Художественного осмысления Кимр первые документы, дошедшие до нас — грамоты и акты — не предполагали, однако при формировании образа места они играют немаловажную роль — в них появляются «постоянные» темы (обувное дело, ярмарки и др.), связанные с кимрским краем, имеющие большое значение для самосознания кимряков и не теряющие актуальности на протяжении веков.
Следующий документ также связан с Иваном Грозным — грамота от 4 июля 1549 г., выданная Грише Оникееву в Дмитров [2]. Гриша Оникеев обязан помогать кимрским и дмитровским таможенникам собирать дань с неплательщиков — эти деньги должны доставаться таможенникам, а вырученное за протаможье (пошлина за неявку товаров на таможню) — делиться: рубль таможенникам, рубль — царю.
Содержание грамоты указывает на размах торговли в Кимрах и Дмитрове (в противном случае неплательщики едва ли обратили бы на себя внимание царя), а также на относительное богатство села.
В приведённом отрывке обращает на себя внимание слово «кимряне» — именно так называли жителей Кимр в тот период («кимрянин»-«кимрянка»-«кимряне»). В «Петре I» А. Н. Толстой ближе к концу книги вводит героиню — бабу-кимрянку Домну Вахрамееву [3]; наименование «баба-кимрянка» было отдельно отмечено местными краеведами [4]. В скором времени «кимряне» уступят «кимрякам» («кимряк»-«кимрячка»-«кимряки»), последнее определение бытует с XIX века. Оба варианта употребляются и сейчас. Исчезновению слова «кимряне» препятствуют краевед В. И. Коркунов [5], художник К. Пак [6]; в недавнем эфире на телеканале «ОТР» жителей Кимр также назвали «кимрянами»[7].

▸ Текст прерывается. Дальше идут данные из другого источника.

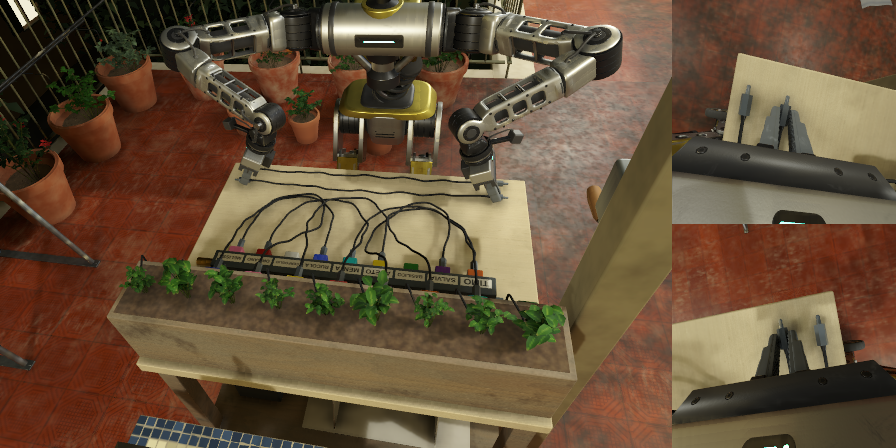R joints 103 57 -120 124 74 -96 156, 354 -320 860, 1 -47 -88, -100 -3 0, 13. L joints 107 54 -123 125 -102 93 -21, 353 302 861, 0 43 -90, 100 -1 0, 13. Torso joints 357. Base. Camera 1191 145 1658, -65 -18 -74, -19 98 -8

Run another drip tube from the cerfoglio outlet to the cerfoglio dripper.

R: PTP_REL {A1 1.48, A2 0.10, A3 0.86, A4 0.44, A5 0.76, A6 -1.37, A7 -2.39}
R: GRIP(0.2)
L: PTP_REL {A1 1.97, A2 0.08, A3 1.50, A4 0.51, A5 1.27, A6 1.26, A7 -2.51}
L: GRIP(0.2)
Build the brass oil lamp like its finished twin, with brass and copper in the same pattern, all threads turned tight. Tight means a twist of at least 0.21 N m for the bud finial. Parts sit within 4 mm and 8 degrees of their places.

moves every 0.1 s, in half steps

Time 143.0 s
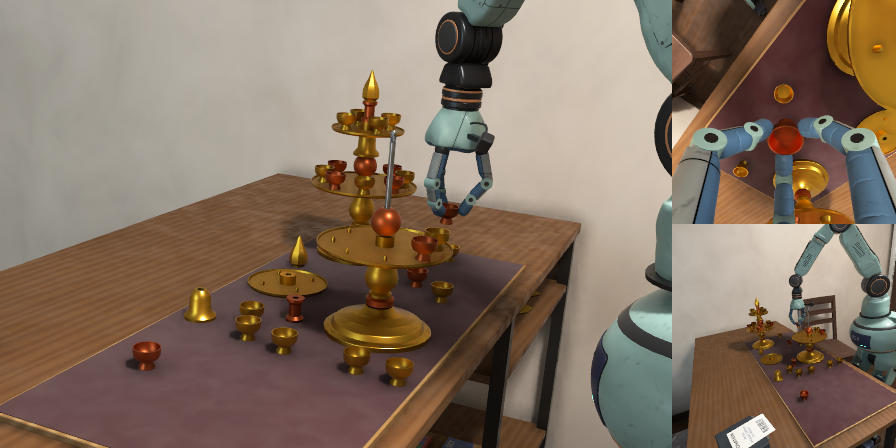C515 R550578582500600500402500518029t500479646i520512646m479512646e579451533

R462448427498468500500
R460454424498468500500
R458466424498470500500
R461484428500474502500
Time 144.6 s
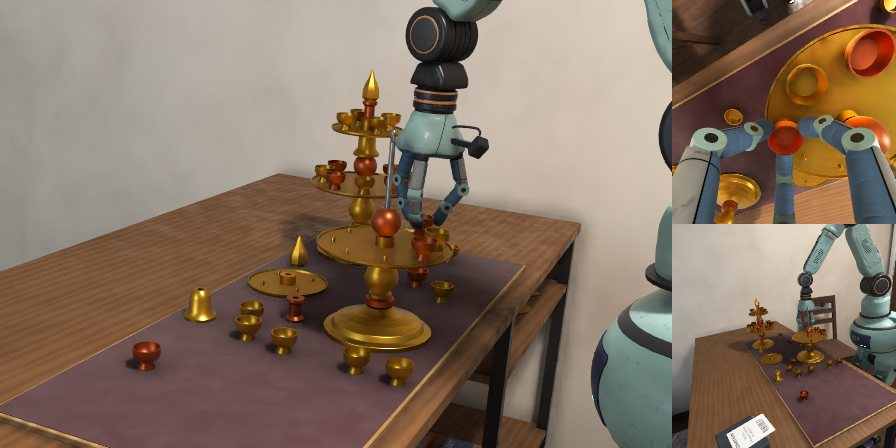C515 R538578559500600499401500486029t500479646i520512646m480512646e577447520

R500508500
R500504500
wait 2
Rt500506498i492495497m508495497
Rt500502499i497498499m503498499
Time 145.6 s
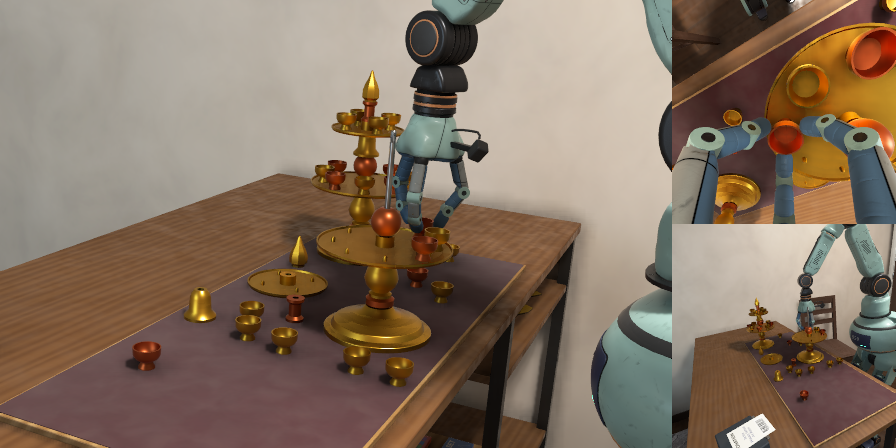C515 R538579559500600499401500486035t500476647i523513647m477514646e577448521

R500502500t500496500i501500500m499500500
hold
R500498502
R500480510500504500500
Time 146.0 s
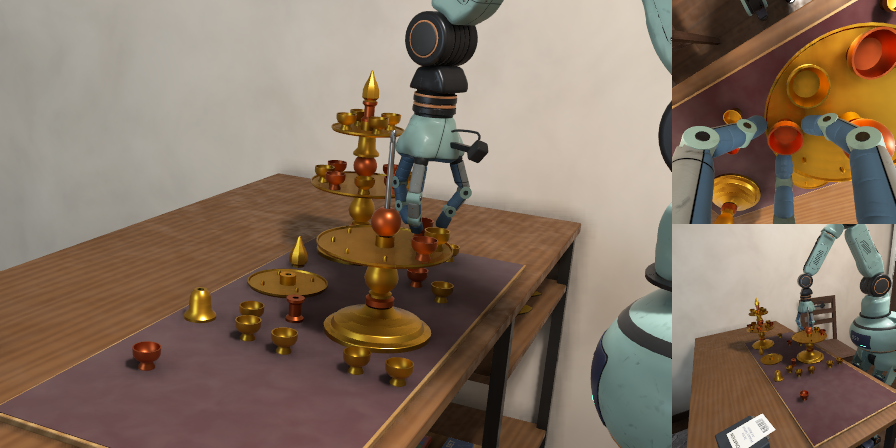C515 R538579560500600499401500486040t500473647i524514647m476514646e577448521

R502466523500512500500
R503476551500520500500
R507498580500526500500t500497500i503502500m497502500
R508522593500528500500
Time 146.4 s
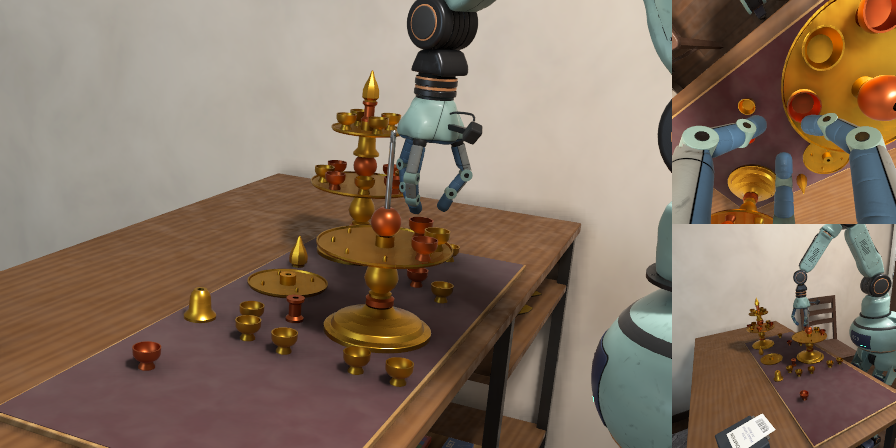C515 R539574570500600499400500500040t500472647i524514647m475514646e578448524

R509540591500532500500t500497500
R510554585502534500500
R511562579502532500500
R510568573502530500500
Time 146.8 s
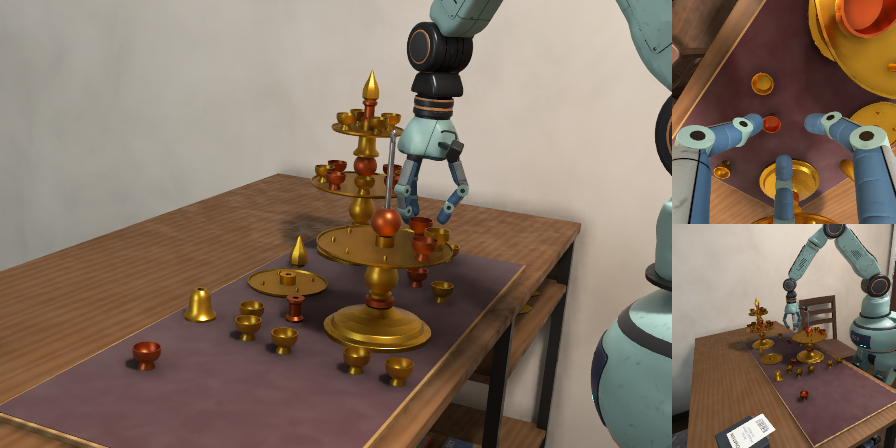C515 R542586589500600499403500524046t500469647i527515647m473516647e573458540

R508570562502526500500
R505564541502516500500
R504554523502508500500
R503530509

Следующим обнаруженным текстом стало «Генеральное соображение по Тверской губернии, извлечённое из подробного топографического и камерального по городам и уездам описания 1783–1784 г.». В нём упоминается сапожный промысел — ключевая характеристика Кимр на протяжении всей истории города («Старинный, досточтимый городок,/ прилежный прихожанин и сапожник…»[8] — Б. А. Ахмадулина). Отдельно отмечены функционирующие в волости (в тот период Кимры входили в состав Корчевского уезда) скипидарные и кожевенные заводы, дано описание ярмарок:
Торговля занимает всё более важное место в жизни села. В тексте мы фиксируем новые товары, привозимые в Кимры (очевидно, что хлеб был произведён не в этих краях). И — обратим внимание на ярмарку «1‑го Октября», отразившуюся и в описательном труде В. Н. Татищева «Лексикон Российской исторической, политической и гражданской» (Часть III)[10]. Ещё одна деталь, упомянутая Татищевым относительно Кимр, стала причиной многих споров среди кимрских краеведов: «сие место по гистории Руской хотя прежде исхода 12 ста по Христе не упоминается, однако ж видимо, что весьма древнее жилище, ибо в не дальнем от онаго разстоянии видно древнее городище»[11]. Судя по всему, историк имел сведения о более ранних упоминаниях Кимр, датированных XI веком.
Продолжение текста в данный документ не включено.